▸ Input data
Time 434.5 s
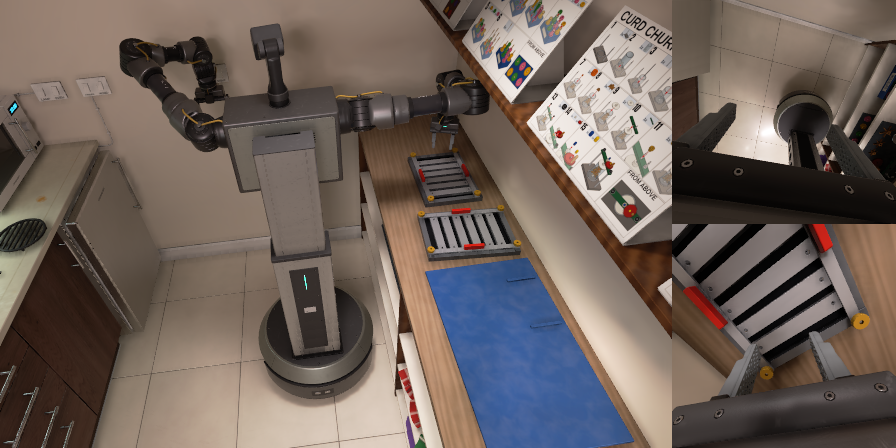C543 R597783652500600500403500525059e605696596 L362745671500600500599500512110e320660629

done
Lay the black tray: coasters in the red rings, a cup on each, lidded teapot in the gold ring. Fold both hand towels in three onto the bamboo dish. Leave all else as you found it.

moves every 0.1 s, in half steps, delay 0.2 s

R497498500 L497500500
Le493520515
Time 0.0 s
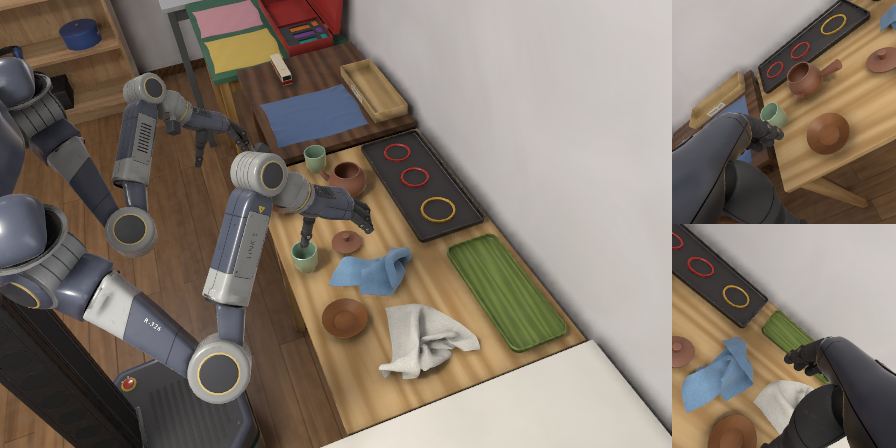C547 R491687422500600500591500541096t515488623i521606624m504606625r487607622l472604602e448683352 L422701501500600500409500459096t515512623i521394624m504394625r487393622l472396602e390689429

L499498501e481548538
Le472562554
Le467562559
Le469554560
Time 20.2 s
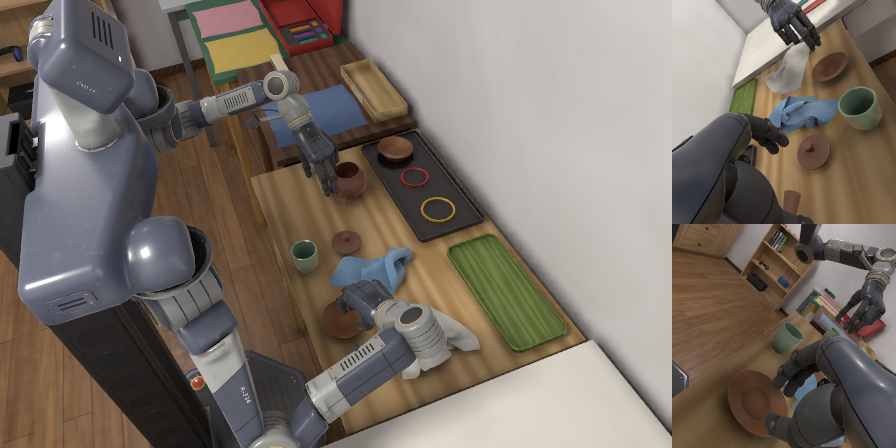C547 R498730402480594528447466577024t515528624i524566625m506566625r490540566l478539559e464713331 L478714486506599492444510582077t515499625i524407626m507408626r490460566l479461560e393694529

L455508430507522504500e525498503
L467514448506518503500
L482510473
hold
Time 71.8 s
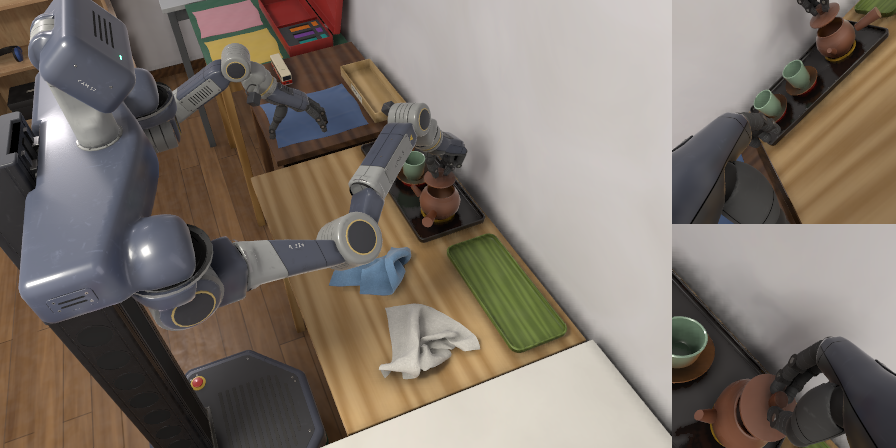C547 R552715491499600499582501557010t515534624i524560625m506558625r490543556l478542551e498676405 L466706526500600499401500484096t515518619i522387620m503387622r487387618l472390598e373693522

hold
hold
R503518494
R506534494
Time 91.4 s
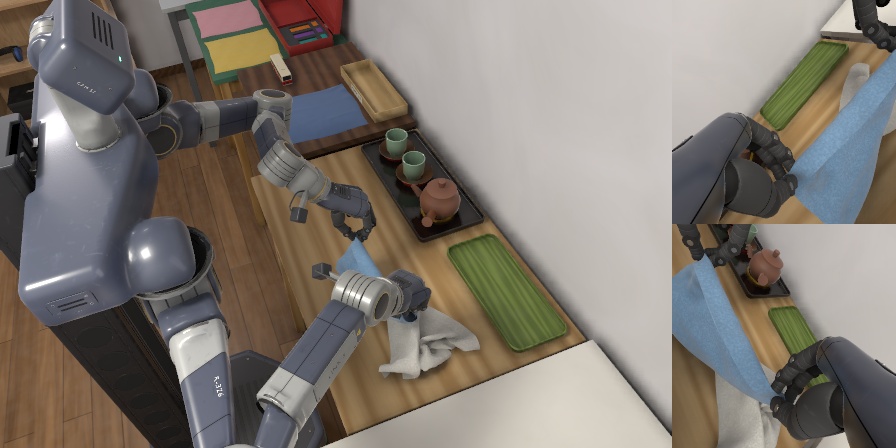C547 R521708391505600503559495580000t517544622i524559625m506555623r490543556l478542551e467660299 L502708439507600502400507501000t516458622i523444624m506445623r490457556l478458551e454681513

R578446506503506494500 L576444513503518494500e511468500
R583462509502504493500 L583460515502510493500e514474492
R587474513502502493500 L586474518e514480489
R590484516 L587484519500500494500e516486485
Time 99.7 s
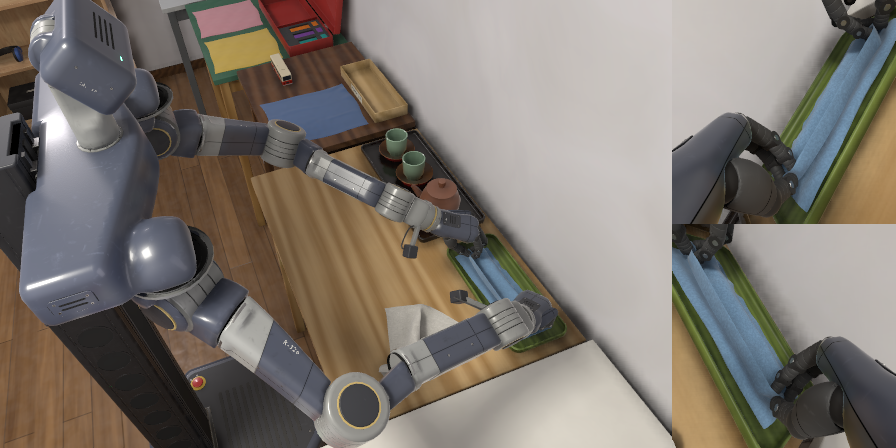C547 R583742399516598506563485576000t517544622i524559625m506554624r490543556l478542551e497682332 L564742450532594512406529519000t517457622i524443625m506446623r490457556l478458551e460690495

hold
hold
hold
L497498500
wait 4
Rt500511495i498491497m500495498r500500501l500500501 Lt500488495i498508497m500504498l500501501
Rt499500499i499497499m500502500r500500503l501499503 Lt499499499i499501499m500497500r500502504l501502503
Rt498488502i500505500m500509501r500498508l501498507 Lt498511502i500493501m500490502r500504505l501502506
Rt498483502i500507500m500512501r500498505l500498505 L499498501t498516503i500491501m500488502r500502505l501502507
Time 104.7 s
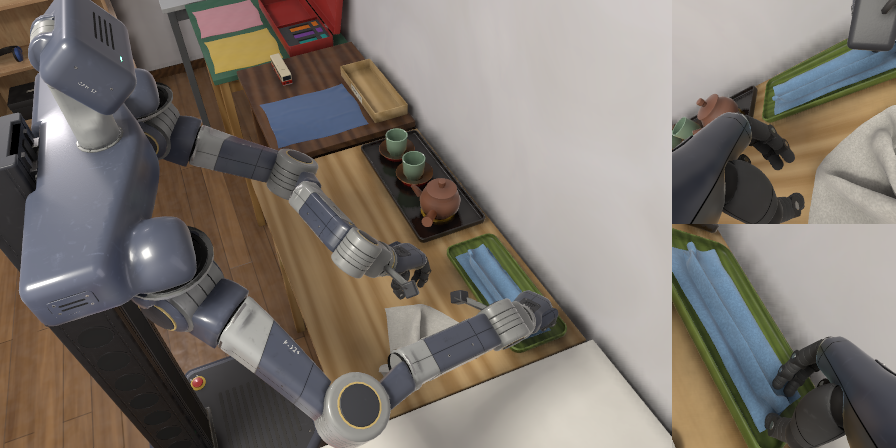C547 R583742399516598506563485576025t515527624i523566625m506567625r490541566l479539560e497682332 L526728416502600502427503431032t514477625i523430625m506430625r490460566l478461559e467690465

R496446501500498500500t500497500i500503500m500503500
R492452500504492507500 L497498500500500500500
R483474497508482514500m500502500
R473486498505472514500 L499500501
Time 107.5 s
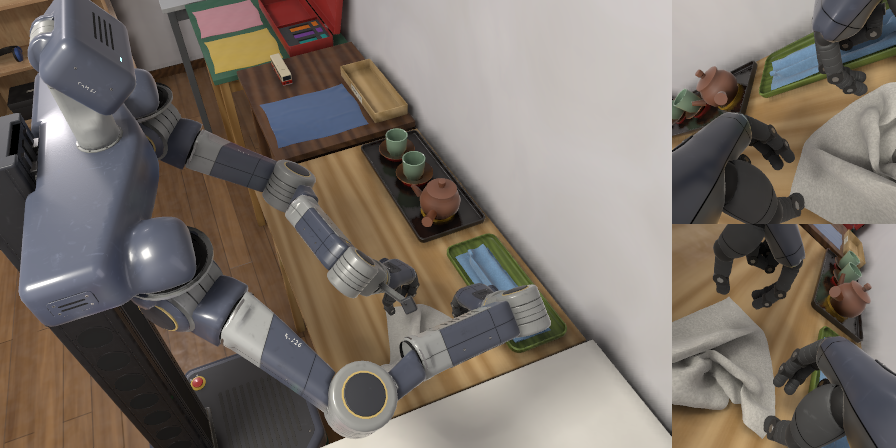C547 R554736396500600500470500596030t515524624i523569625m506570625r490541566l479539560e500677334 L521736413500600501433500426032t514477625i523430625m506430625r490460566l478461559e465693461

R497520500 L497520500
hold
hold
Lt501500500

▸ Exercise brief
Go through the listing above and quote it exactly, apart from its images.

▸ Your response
Time 434.5 s
C543 R597783652500600500403500525059e605696596 L362745671500600500599500512110e320660629

done
Lay the black tray: coasters in the red rings, a cup on each, lidded teapot in the gold ring. Fold both hand towels in three onto the bamboo dish. Leave all else as you found it.

moves every 0.1 s, in half steps, delay 0.2 s

R497498500 L497500500
Le493520515
Time 0.0 s
C547 R491687422500600500591500541096t515488623i521606624m504606625r487607622l472604602e448683352 L422701501500600500409500459096t515512623i521394624m504394625r487393622l472396602e390689429

L499498501e481548538
Le472562554
Le467562559
Le469554560
Time 20.2 s
C547 R498730402480594528447466577024t515528624i524566625m506566625r490540566l478539559e464713331 L478714486506599492444510582077t515499625i524407626m507408626r490460566l479461560e393694529

L455508430507522504500e525498503
L467514448506518503500
L482510473
hold
Time 71.8 s
C547 R552715491499600499582501557010t515534624i524560625m506558625r490543556l478542551e498676405 L466706526500600499401500484096t515518619i522387620m503387622r487387618l472390598e373693522

hold
hold
R503518494
R506534494
Time 91.4 s
C547 R521708391505600503559495580000t517544622i524559625m506555623r490543556l478542551e467660299 L502708439507600502400507501000t516458622i523444624m506445623r490457556l478458551e454681513

R578446506503506494500 L576444513503518494500e511468500
R583462509502504493500 L583460515502510493500e514474492
R587474513502502493500 L586474518e514480489
R590484516 L587484519500500494500e516486485
Time 99.7 s
C547 R583742399516598506563485576000t517544622i524559625m506554624r490543556l478542551e497682332 L564742450532594512406529519000t517457622i524443625m506446623r490457556l478458551e460690495

hold
hold
hold
L497498500
wait 4
Rt500511495i498491497m500495498r500500501l500500501 Lt500488495i498508497m500504498l500501501
Rt499500499i499497499m500502500r500500503l501499503 Lt499499499i499501499m500497500r500502504l501502503
Rt498488502i500505500m500509501r500498508l501498507 Lt498511502i500493501m500490502r500504505l501502506
Rt498483502i500507500m500512501r500498505l500498505 L499498501t498516503i500491501m500488502r500502505l501502507
Time 104.7 s
C547 R583742399516598506563485576025t515527624i523566625m506567625r490541566l479539560e497682332 L526728416502600502427503431032t514477625i523430625m506430625r490460566l478461559e467690465

R496446501500498500500t500497500i500503500m500503500
R492452500504492507500 L497498500500500500500
R483474497508482514500m500502500
R473486498505472514500 L499500501
Time 107.5 s
C547 R554736396500600500470500596030t515524624i523569625m506570625r490541566l479539560e500677334 L521736413500600501433500426032t514477625i523430625m506430625r490460566l478461559e465693461

R497520500 L497520500
hold
hold
Lt501500500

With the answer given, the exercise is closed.